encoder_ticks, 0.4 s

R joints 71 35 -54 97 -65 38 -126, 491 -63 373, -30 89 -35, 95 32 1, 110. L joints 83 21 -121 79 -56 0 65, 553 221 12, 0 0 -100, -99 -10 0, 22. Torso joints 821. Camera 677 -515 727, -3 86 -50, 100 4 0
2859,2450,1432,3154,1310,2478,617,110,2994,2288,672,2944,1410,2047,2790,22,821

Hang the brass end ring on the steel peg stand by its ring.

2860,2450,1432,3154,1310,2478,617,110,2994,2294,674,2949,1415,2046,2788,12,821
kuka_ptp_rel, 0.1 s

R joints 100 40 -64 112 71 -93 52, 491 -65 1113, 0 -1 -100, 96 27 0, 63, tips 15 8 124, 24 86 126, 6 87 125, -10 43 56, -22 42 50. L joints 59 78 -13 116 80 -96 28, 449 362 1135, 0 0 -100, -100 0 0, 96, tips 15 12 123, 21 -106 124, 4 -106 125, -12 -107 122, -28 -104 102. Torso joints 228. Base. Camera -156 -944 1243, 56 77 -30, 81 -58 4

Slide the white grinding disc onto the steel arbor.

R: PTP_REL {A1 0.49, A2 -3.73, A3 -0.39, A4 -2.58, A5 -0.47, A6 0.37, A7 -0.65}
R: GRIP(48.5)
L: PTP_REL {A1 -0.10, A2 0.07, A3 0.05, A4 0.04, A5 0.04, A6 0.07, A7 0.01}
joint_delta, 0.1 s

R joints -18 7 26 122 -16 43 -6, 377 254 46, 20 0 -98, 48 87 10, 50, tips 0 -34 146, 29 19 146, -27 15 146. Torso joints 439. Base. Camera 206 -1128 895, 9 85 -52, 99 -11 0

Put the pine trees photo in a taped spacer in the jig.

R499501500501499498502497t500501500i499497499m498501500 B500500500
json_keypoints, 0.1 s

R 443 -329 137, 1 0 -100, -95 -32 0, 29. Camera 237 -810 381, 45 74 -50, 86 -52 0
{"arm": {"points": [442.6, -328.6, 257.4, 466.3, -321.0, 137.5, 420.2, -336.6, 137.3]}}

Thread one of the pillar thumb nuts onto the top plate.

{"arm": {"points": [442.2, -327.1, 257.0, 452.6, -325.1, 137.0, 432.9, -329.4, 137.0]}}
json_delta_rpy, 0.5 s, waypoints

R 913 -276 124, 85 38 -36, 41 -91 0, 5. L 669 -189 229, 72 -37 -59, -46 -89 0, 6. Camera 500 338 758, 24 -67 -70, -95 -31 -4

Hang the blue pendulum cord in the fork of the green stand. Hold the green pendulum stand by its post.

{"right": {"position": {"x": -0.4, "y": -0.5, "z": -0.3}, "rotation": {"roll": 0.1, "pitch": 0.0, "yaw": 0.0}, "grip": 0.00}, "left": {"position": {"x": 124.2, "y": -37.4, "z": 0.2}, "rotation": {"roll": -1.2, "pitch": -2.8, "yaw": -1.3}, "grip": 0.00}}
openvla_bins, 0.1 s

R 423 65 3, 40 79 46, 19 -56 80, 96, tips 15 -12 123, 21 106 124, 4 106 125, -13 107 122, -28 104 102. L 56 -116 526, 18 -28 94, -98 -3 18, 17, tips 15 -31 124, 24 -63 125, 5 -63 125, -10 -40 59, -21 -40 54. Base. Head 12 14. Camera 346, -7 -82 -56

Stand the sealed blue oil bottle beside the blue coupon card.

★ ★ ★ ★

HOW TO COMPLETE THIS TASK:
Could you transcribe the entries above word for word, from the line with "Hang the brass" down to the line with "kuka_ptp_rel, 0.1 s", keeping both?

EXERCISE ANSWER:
Hang the brass end ring on the steel peg stand by its ring.

2860,2450,1432,3154,1310,2478,617,110,2994,2294,674,2949,1415,2046,2788,12,821
kuka_ptp_rel, 0.1 s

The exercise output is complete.